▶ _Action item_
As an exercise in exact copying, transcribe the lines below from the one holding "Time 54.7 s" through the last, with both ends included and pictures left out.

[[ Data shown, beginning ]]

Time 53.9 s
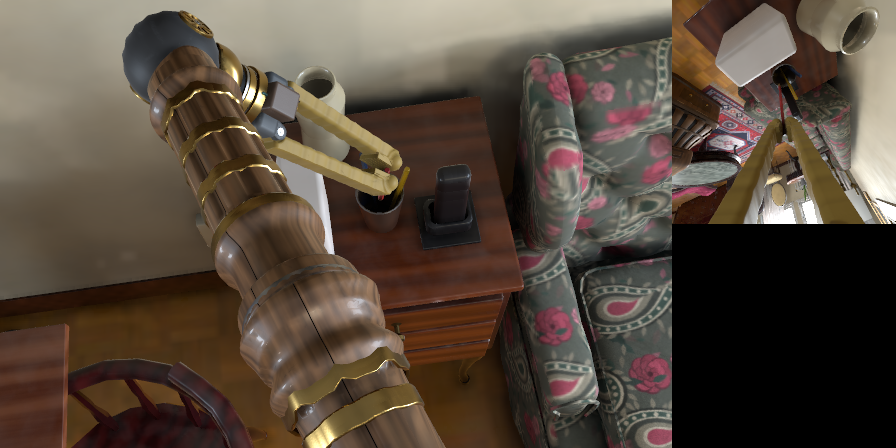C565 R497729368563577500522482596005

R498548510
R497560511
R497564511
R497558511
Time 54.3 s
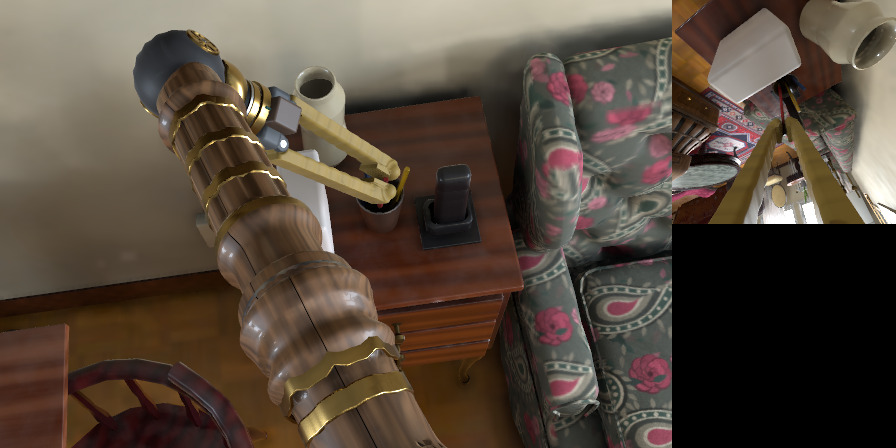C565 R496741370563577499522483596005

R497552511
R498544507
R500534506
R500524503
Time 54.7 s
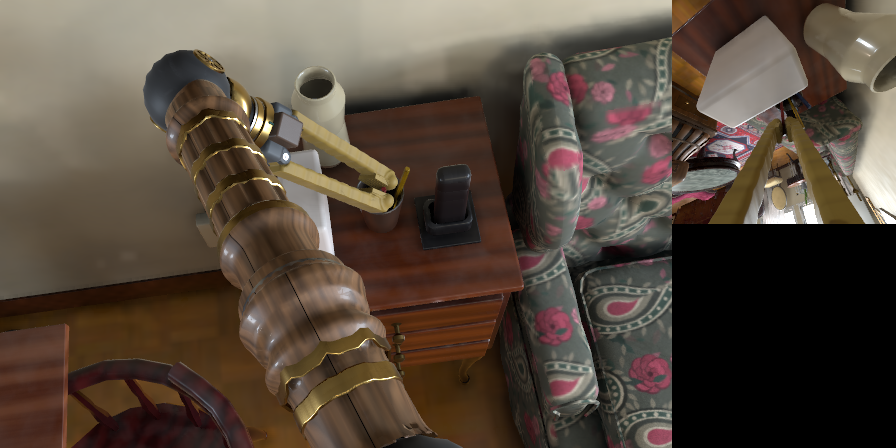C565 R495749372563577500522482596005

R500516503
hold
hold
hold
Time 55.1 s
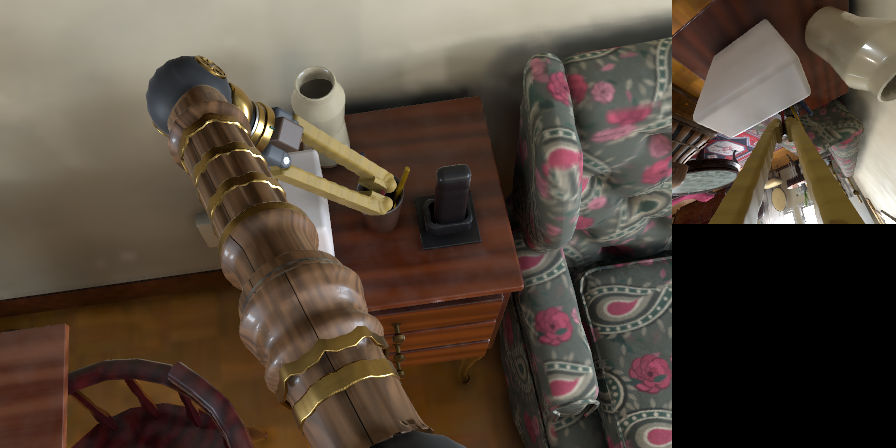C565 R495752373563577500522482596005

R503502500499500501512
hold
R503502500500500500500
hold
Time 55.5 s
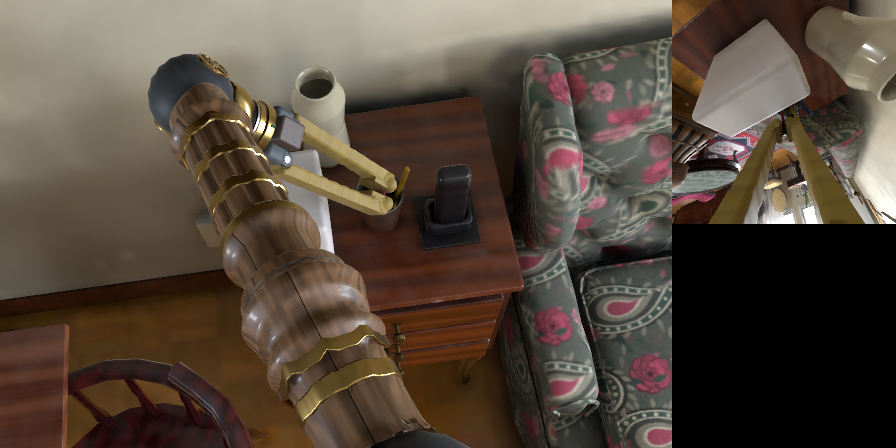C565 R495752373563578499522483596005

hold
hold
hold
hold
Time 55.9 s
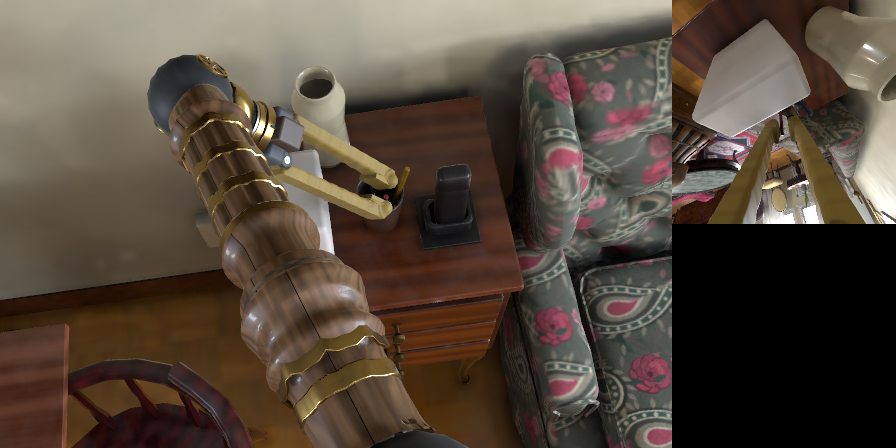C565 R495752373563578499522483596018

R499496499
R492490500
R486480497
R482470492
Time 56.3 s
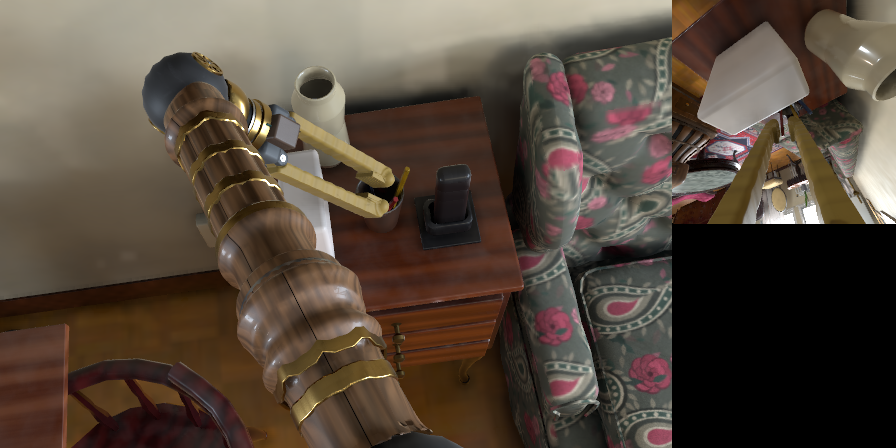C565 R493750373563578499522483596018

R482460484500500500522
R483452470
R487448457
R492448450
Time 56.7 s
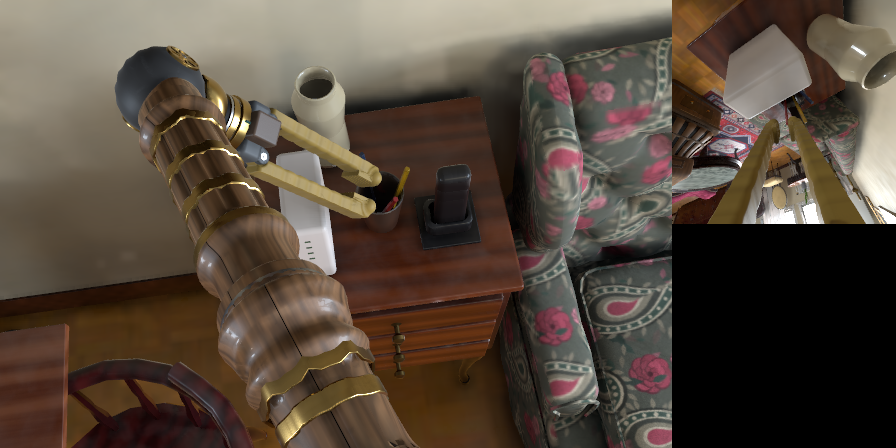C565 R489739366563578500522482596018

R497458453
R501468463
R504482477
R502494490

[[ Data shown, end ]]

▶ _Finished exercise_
Time 54.7 s
C565 R495749372563577500522482596005

R500516503
hold
hold
hold
Time 55.1 s
C565 R495752373563577500522482596005

R503502500499500501512
hold
R503502500500500500500
hold
Time 55.5 s
C565 R495752373563578499522483596005

hold
hold
hold
hold
Time 55.9 s
C565 R495752373563578499522483596018

R499496499
R492490500
R486480497
R482470492
Time 56.3 s
C565 R493750373563578499522483596018

R482460484500500500522
R483452470
R487448457
R492448450
Time 56.7 s
C565 R489739366563578500522482596018

R497458453
R501468463
R504482477
R502494490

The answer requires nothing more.